Corrects the overlaps in DNA sequence graphs by realigning sequence ends.
Optionally outputs FASTA and PAF representing the GFAv1-format graph.
Almost no overlap-based assembly methods produce correct GFAv1 output. Invariably, some overlaps are incorrectly defined. (The major exception to this are De Bruijn assemblers, which have fixed length overlaps that are correct by definition.) In some methods (like shasta), the overlaps are systematically slightly wrong, due to their derivation from run length encoded sequences. It can help to correct these, because it lets us "bluntify" the graph. This produces a graph in which each base in the graph exists on only one node, which is a desirable property for variation graph and other pangenomic reference models.
To build gimbricate
, use git to download its source and cmake to build.
You'll need a recent gcc >= v7.4 as well as cmake >= v3.1
git clone --recursive https://github.com/ekg/gimbricate.git
cd gimbricate
cmake -H. -Bbuild && cmake --build build -- -j 4
By default, it builds into bin/
in the directory root.
gimbricate reads a GFA and uses the CIGAR strings attached to L records to guide realignment of the ends of the sequences and the subsequent correction of the CIGAR strings on the overlaps. It takes the sum of CIGAR operation lengths in the cigar to determine how much sequence to realign.
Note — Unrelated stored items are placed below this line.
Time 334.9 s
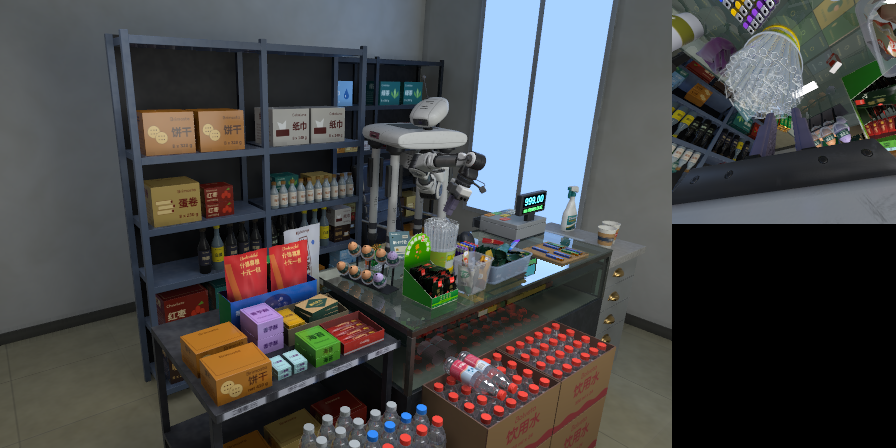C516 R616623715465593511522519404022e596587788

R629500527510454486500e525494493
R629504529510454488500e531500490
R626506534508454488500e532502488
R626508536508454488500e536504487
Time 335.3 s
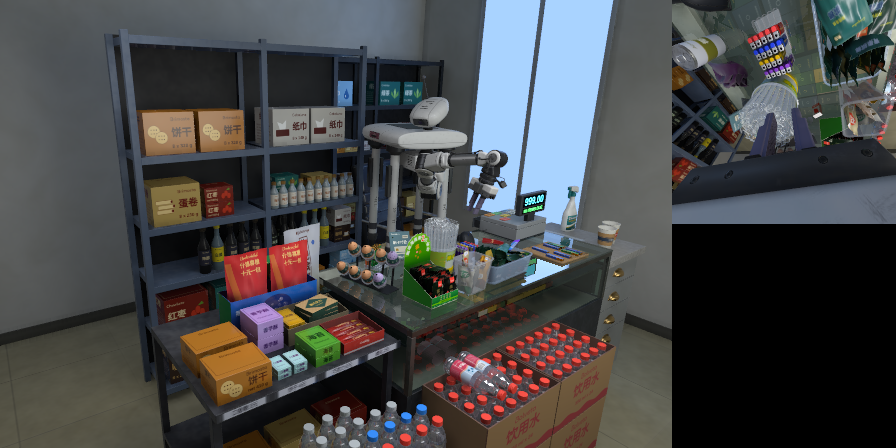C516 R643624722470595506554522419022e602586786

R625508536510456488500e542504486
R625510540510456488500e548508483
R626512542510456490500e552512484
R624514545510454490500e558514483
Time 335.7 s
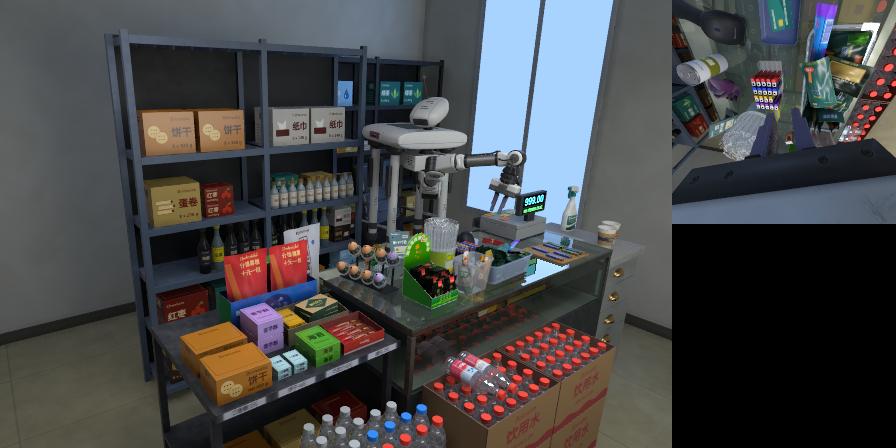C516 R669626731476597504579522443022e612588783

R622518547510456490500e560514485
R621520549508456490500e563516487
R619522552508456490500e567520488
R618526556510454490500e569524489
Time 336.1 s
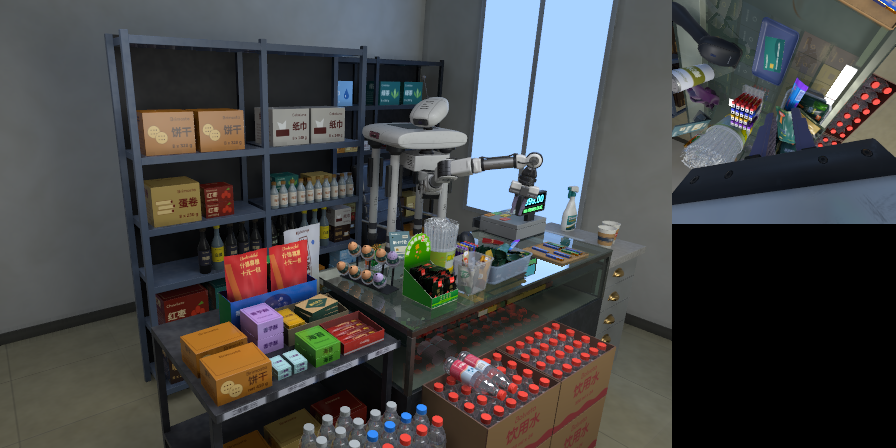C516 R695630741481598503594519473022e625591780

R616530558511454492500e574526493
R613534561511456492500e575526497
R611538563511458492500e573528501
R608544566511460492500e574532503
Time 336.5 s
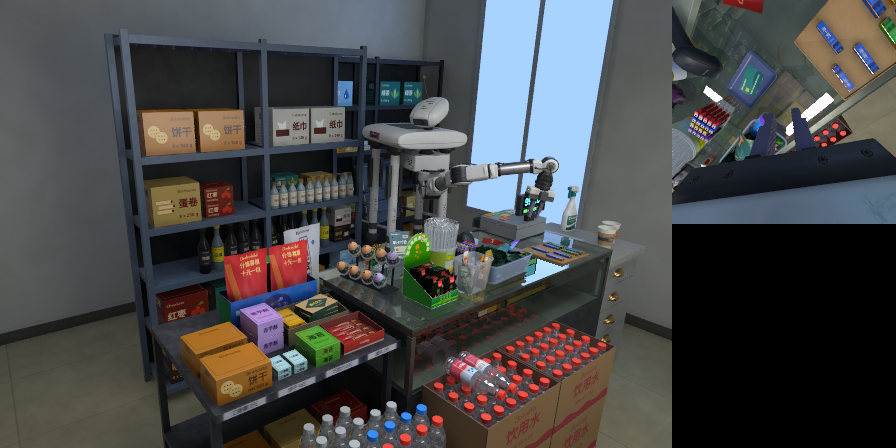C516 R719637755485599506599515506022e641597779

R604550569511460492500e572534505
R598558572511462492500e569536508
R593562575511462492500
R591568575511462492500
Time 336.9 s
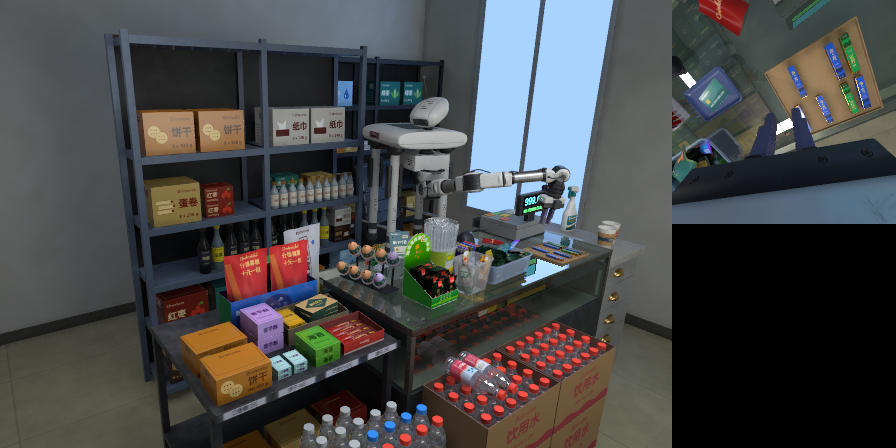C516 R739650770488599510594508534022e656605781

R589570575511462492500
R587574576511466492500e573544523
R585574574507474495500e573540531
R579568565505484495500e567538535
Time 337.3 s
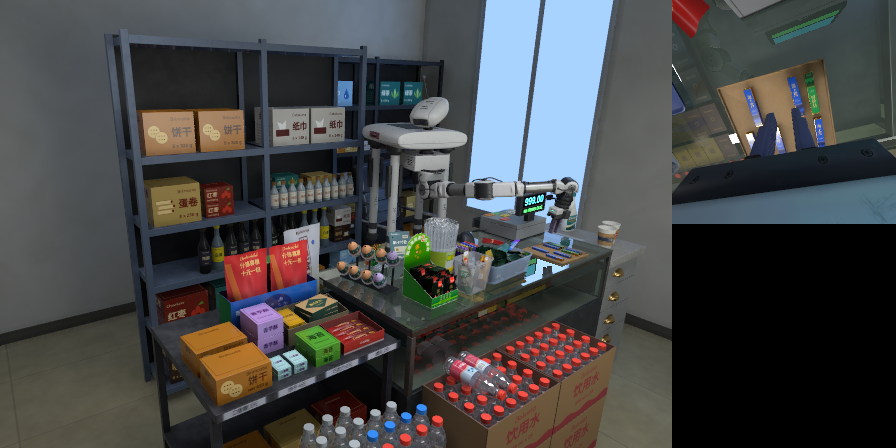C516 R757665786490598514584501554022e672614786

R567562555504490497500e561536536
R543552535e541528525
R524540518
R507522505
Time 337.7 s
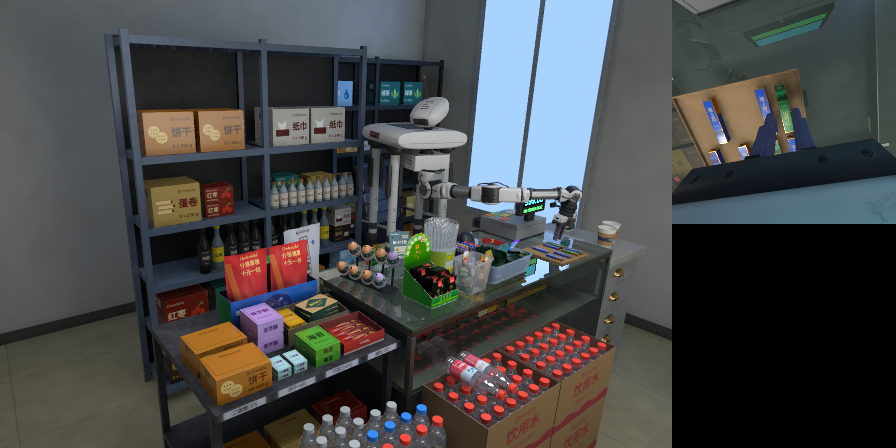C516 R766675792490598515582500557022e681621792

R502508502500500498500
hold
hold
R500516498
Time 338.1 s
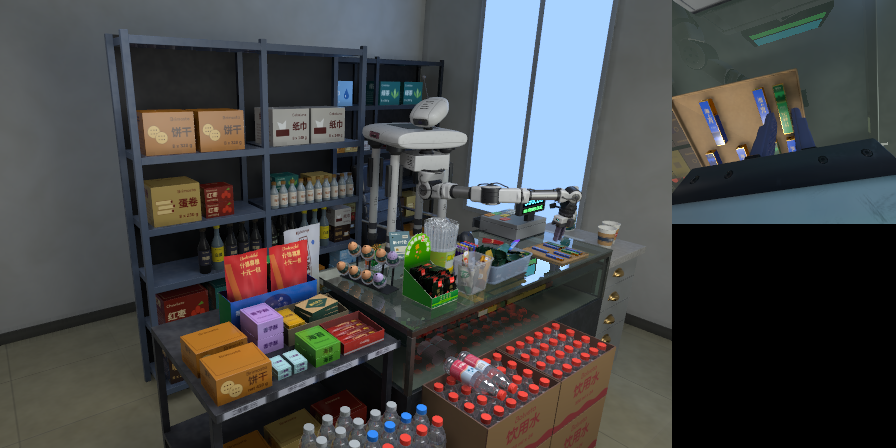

Then it realigns the appropriate ends of the Sequence records referred to by the Link record with GSSW.
For instance, these link records might be approximately accurate:
L 256 + 1072 + 11M L 1072 + 1074 + 20M L 110 + 1072 - 20M L 1072 - 1074 - 20M
But realignment suggests that only 11bp of the last one match:
L 256 + 1072 + 11M L 1072 + 1074 + 20M L 110 + 1072 - 20M L 1072 - 1074 - 9D11M9I
gimbricate
can also convert its GFA output to a combination of FASTA and PAF.
These may then be fed into seqwish
, which induces a variation graph including the original contigs as paths.
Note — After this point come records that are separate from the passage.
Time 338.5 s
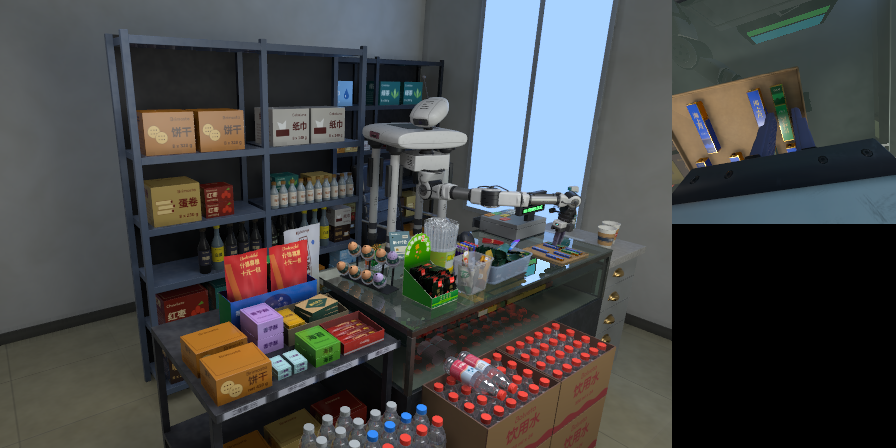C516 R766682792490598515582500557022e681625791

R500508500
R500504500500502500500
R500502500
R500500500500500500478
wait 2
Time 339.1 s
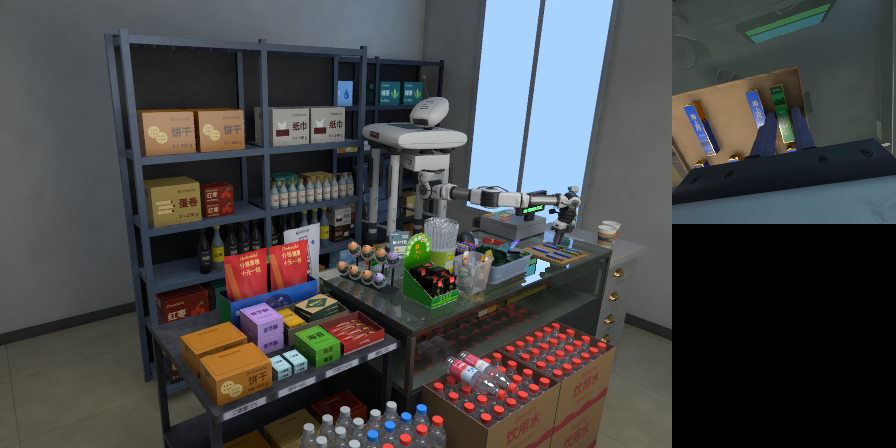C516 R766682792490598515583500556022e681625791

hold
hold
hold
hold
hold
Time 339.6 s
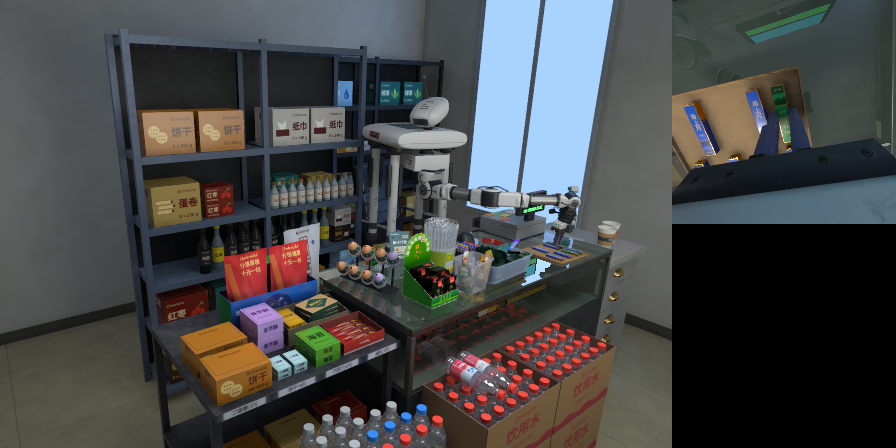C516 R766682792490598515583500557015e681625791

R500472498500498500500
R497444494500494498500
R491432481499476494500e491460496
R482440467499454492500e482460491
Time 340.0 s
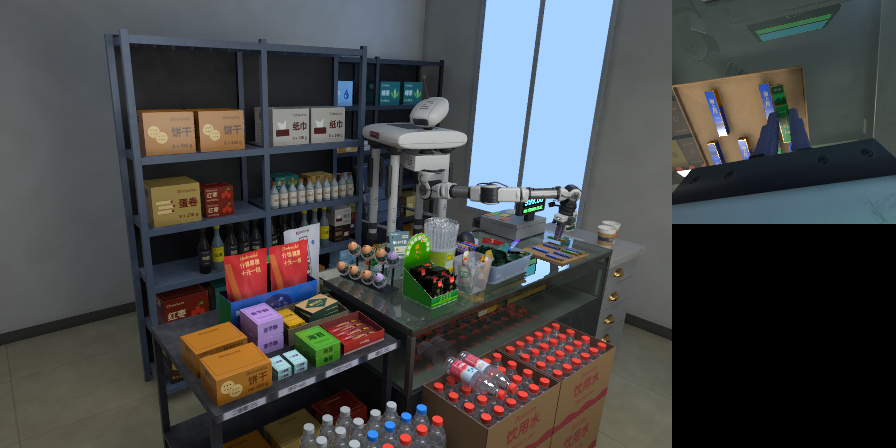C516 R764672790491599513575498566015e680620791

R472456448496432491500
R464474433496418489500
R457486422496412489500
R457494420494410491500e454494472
By adding additional alignments (in PAF format) to its input, seqwish
can further compress redundant regions of the graph, but without loss of the original graph structure (which is given by the FASTA and PAF outputs of gimbricate
).
By example (using test/h.gfa), this would bluntify the graph in h.gfa:
gimbricate -g h.gfa -n -p h.paf -f h.fasta >h.gimbry.gfa
seqwish -s h.fasta -p h.paf -g h.seqwish.gfa
Optional flag -P can be used when trying to bluntify a graph with already correct overlaps (such as those outputted by De Bruijn assemblers), skipping the time- and memory-consuming process of realignment.
This would additionally compress the graph by adding alignments between the nodes:
gimbricate -g h.gfa -n -p h.paf -f h.fasta >h.gimbry.gfa
minimap2 -cx asm20 -k 11 -w 1 -X h.fasta h.fasta >h.self.paf
cat h.paf h.self.paf >h.self+.paf
seqwish -s h.fasta -p h.self+.paf -g h.seqwish+.gfa
Note that this techinque can be extended to provide graph to graph alignment and pangenome assembly.
All that we need to do is to concatenate together the gimbricate PAFs, FASTAs, and minimap2
PAFs for the full collection of graphs, and then feed these to seqwish
.
By default, gimbricate
renames all input segments to numerical ids from 1 to N, where N = |Sequences|, but this can be disabled with -n
.
This can simplify preprocessing when importing the graphs into vg
, odgi
, or other tools that expect numerical GFA names.
When building pangenomes from many inputs, it's often helpful to name input sequences uniquely.
Add a prefix to the names in the file with -x
or --name-prefix
.
This will propagate to the PAF, FASTA, and GFA outputs.